The UK's alternative finance sector is booming. Recent figures from the Cambridge Centre for Alternative Finance and Nesta show that the sector grew by 84% in 2015, to an impressive £3.2bn. Commentators have clamoured to try to explain the industry's growth.
While many discussed alternative finance's gradual move to the mainstream, buoyed by traditional financial services' backing, I think there is a more simplistic answer.
Businesses and individuals are waking up to the reality that alternative finance can provide the answers to some of the oldest problems facing SMEs.
A fitting example came at the start of this year. In January, Lloyds Banking Group published research stating that UK SMEs are owed over £500bn in unpaid invoices. Half a trillion pounds in late payments is crippling the SME economy. In this kind of business landscape, it's little wonder that small businesses are continually searching for new methods of finance.
A business' obvious choice for lending is to turn to the most recognisable source of finance - their bank.
The rise of alternative finance is shifting the landscape. Through sophistication in financial technology, alternative finance has added a completely new avenue for SMEs to source funding.
There is now a plethora of peer-to-peer lending solutions that give firms a much wider choice. Coupled with the increasing online presence of traditional and independent finance institutions, small businesses have a huge selection of funding available to them.
So why is everyone still complaining about SME finance? The challenge is no longer the range of options in the marketplace. It is about the search for the right solution.
Currently, the majority of businesses spend only one hour looking for finance online, with 71 percent applying to just a single lender, according to the BDRC SME Finance Monitor.
In an age where we use technology to compare products in almost every other walk of life, from car loans to electric juicers, this truly baffles me. SMEs are making ill-informed decisions about their financial future.

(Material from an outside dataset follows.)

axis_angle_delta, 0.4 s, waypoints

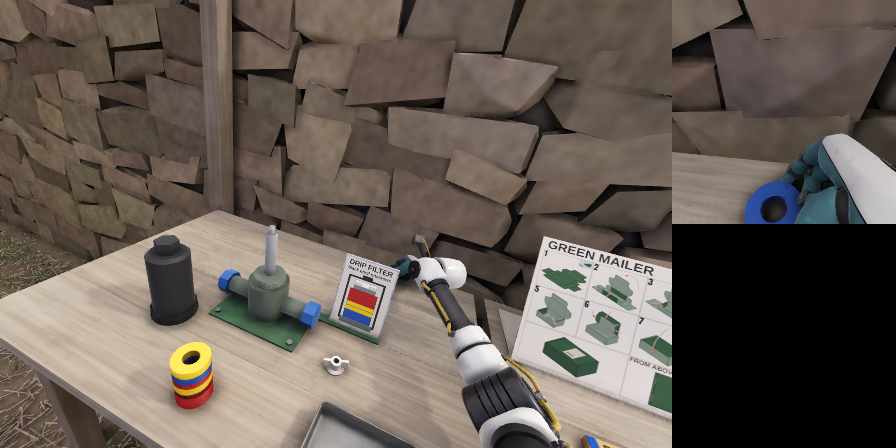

SMEs should be exploiting this lending expansion and increasing maturity in the alternative finance sector, making use of the full range of tools at their disposal. Emerging behind the wave of alternative finance platforms, businesses can use comparison marketplaces, such as Capitalise.com, to find suitable lenders that are matched to their borrowing criteria.
It is now possible to search and compare lenders to find relevant and competitive finance options. With lenders specialising by industry, product and even location, there are many choices. Being able to cut through the ever-complex lending market in the UK helps small companies to access finance and grow their business.
It will, almost certainly, take time for businesses to grasp the full scale of this opportunity. The alternative finance industry stats, however, show that the market is wising up at a rate that will make the financial landscape unrecognisable in 20, ten, or even five years.
It's time for more SMEs to look beyond traditional and high street finance options to unlock their potential. It's time they embraced alternative finance for the catalyst it is; a catalyst for change the likes of which this sector has not seen for a very long time.